We knew it would come to this. The two best characters from the greatest television drama of all time are up for debate yet again. Only this time, they are off their normal surroundings of west Baltimore and cooped up in an office, or in one's case, The Office.
Stringer Bell, or as he is occasionally referred to, Idris Elba, and Omar Little (Michael K. Williams) have recently gained something else in common. Besides being influential cogs on HBO's groundbreaking series The Wire, they have both been employed by NBC sitcoms in the famed Thursday night comedy block. While Elba had been employed at Dunder Mifflin Paper on The Office for a number of episodes a few seasons back, Williams has just been hired as the new biology teacher at Greendale on Community. This begs the question: which former king of the streets is the best office-dweller?
The argument for who is the best character from The Wire is never-ending. Stringer was fantastic, calculated, evil, entrepreneurial and everything else you would want from the man calling the shots behind Avon Barksdale. Omar, on the other hand, was memorable, inspiring, heroic, and, frankly, bad-ass. He was the perfect lone star, running the streets without need of posse or muscle, just the soothing tones of a whistled nursery rhyme. There is no wrong answer for who was the better character. More accurately, there is no Right answer.

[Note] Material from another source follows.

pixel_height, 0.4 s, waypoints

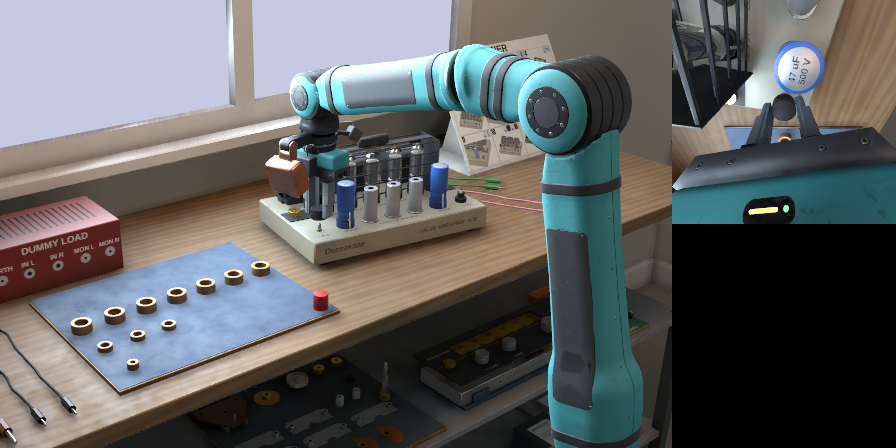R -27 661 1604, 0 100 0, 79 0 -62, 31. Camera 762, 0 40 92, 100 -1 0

However, moving to a life of books and policy and mission statements may leave us with a different outcome. It is still much too soon to tell since Michael K. Williams has just started his first semester at Greendale but he has an awful lot to live up to.
As Charles Miner on The Office, Idris Elba took over control of the Scranton paper company for half a season. He was installed to create an atmosphere of productivity and seriousness that was lacking under current management. What he ended up bringing was his tremendous American accent, his stoic demeanor in even the most outrageous situations and, oddly, the love of both soccer and volleyball. Stringer will be hard to top here.
What we need out of Omar this season on Community is more than he may be capable of. Only more biology classes will tell us for sure. In the mean time, let us bask in the glory that is typecast actors working in roles we are not used to seeing them in and not being able to separate them from where we know them and loved them. By the way, when does Dominic West start shooting that children's cartoon?